Surface and build-up region dose analysis for clinical radiotherapy photon beams.

The standard clinical approach of dose measurement using a Farmer type fixed plane parallel cylindrical ionization chamber produces erroneous results in the build-up region. We studied dose distribution in this region using a Monte Carlo simulation technique and compared our results with data measured using extrapolation, parallel plate, and cylindrical farmer type ionization chambers for 6 and 10 MV photon beams from two different accelerators. The extrapolation chamber data agreed favorably with the Monte Carlo results, suggesting that dose at the skin surface and a few mm beneath is significantly lower than conventionally accepted values.

Admittance spectroscopy revisited: Single defect admittance and displacement current

A general approach to semiconductor device admittance spectroscopy analysis is developed, which describes arbitrary defect distributions, and gives the geometrical capacitance limit and the relationship between the measured conductance and capacitance. A single defect capacitance concept is introduced that facilitates the analysis. Special attention is paid to accounting for the role of displacement current, which was overlooked in the preceding work. An experimental verification of the approach is given.

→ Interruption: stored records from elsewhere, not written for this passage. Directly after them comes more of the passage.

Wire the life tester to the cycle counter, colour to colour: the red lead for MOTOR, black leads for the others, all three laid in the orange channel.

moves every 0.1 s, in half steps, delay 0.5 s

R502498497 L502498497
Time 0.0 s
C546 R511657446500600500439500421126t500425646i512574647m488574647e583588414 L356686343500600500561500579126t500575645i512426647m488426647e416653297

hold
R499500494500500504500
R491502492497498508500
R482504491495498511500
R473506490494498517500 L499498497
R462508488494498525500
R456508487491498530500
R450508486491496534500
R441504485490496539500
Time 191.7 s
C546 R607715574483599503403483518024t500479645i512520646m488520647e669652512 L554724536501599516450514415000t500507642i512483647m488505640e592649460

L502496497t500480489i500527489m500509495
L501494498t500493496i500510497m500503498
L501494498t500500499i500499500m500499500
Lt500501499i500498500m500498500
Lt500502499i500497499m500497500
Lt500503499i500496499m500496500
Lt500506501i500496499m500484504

Bias-dependent photoluminescence in CdTe photovoltaics

We show that external bias significantly affects the photoluminescence (PL) in CdTe photovoltaics. The main observations are: (1) reverse bias suppresses PL, (2) PL increases with moderate forward bias and tends to saturate when it is above the open-circuit voltage, and (3) PL in the region of saturation is extremely sensitive to device degradation. We attribute the observed phenomena to the competition between the field-induced separation of electrons and holes and their nonradiative recombination. We have developed a model that describes bias-dependent PL more quantitatively and forms a basis for using it as an indicator of device degradation.

From photovoltaics to medical imaging: Applications of thin-film CdTe in x-ray detection

Recent developments in photovoltaics created a commercially viable technology of large area uniform thin-film structures, potentially extendable to the field of medical imaging, where the capability of producing large area x-ray detectors is essential for the successful diagnosis and treatment of cancer. We propose a large area thin-film CdTe structure suitable for radiation detection and discuss its main characteristics under x-ray beams used in radiation therapy. While based on the same principle, the details of its operations are very dissimilar from that of photovoltaics.